Dorothy clearly knew, as the entry for October 4, 1802, indicates, that life would change irrevocably once her brother began to share his bed with Mary. The business of the wedding ring, which she wore on her finger for the night before he was married, and the trance into which she fell, “neither seeing nor hearing anything”, while the ceremony was performed at the church down the road, betray her abnormal state. Wilson disagrees with Dorothy’s biographers Robert Gittings and Jo Manton, who said that her words here are of “transparent truthfulness”: I half suspect that by “transparent” they may have meant “unwittingly revealing”, but were too kind to say so. Wilson is, rightly, more overtly suspicious of double motives and meanings, but I find it impossible to tell whether Dorothy knew how strange her emotion might appear to others, or whether she found it strange herself. Neither Wilson nor Gittings and Manton comment on the fact that Dorothy, in her letters, usually referred to the latest Wordsworth child as “our baby”. One wonders what Mary made of that.

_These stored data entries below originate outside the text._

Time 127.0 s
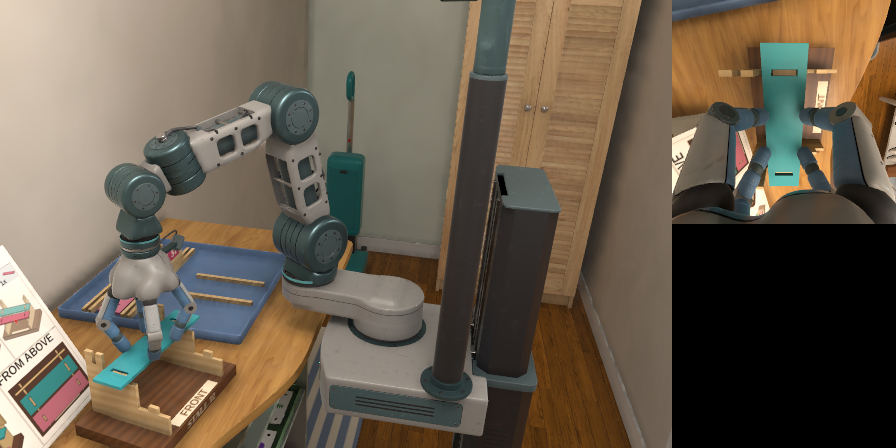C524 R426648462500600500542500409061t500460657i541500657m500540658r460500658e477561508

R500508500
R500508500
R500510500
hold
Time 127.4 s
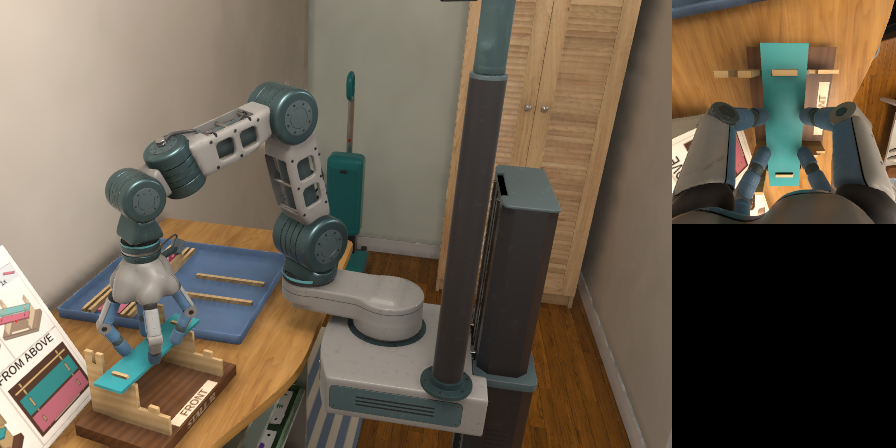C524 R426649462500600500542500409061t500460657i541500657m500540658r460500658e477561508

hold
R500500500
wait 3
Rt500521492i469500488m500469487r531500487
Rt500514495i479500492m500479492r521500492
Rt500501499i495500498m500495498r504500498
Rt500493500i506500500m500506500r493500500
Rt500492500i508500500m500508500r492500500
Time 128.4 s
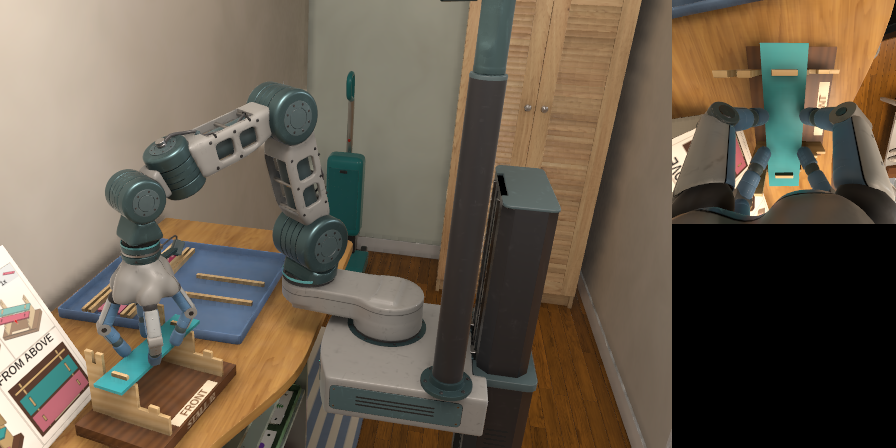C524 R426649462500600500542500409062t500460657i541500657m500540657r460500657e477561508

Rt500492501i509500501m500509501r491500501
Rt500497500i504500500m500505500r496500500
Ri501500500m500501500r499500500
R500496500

Wilson is excellent on migraines, but I’m sorry that she does not say more about teeth. The most poignant entry in the whole journal is for May 31, 1802, where Dorothy writes “My tooth broke today. They will soon be gone. Let that pass, I shall be beloved – I want no more”. One has to consult Gittings and Manton for an account of the horrors of dentistry at this period: her few painful remaining teeth were removed in 1820, for a fee of fifty guineas, and were replaced by artificial teeth which in those days “consisted of two rigid half-hoops, with carved bone, tusk, or sometimes sheep’s teeth, held in place by a hinged steel spring”. These sound even worse than and, for their day, almost as expensive as implants. Were the bad teeth connected with her migraines? Or with her stammer? Did she grind her teeth in her sleep? We shall never know, but we may guess. Implants are anachronistic, but Wilson does not fear anachronism. She tells us that Mary Hutchinson, the eldest daughter of a large orphaned family, was “a Wendy to a party of Peter Pans”, and that Coleridge’s “Christabel” “takes us through the wardrobe door into a Narnia full of wonders”. These analogies may strike some as curious, but they display an imagination that has liberated itself from critical orthodoxy. Frances Wilson’s book is an excellent and stimulating combination of sensitive attention to text and soaring hypothesis.